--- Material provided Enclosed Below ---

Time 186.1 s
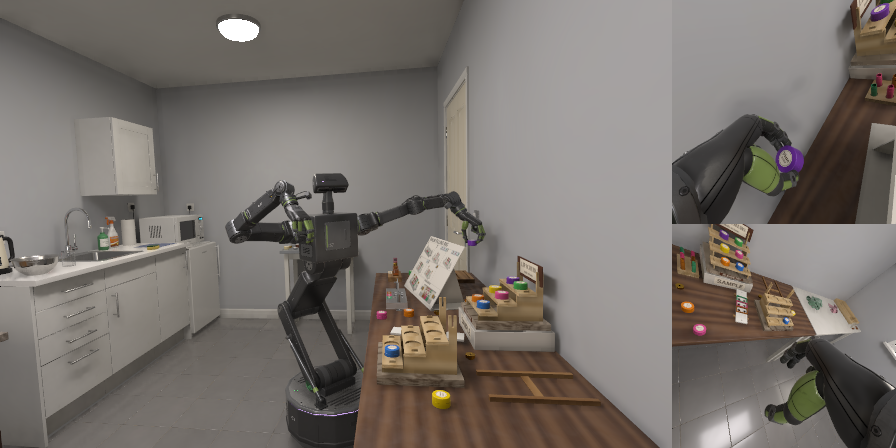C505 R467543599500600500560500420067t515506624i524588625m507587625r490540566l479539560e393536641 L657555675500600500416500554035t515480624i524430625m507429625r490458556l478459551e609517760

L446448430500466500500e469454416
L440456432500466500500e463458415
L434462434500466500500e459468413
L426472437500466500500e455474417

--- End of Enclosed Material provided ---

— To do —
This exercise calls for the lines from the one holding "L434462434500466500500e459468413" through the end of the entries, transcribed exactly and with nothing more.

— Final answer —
L434462434500466500500e459468413
L426472437500466500500e455474417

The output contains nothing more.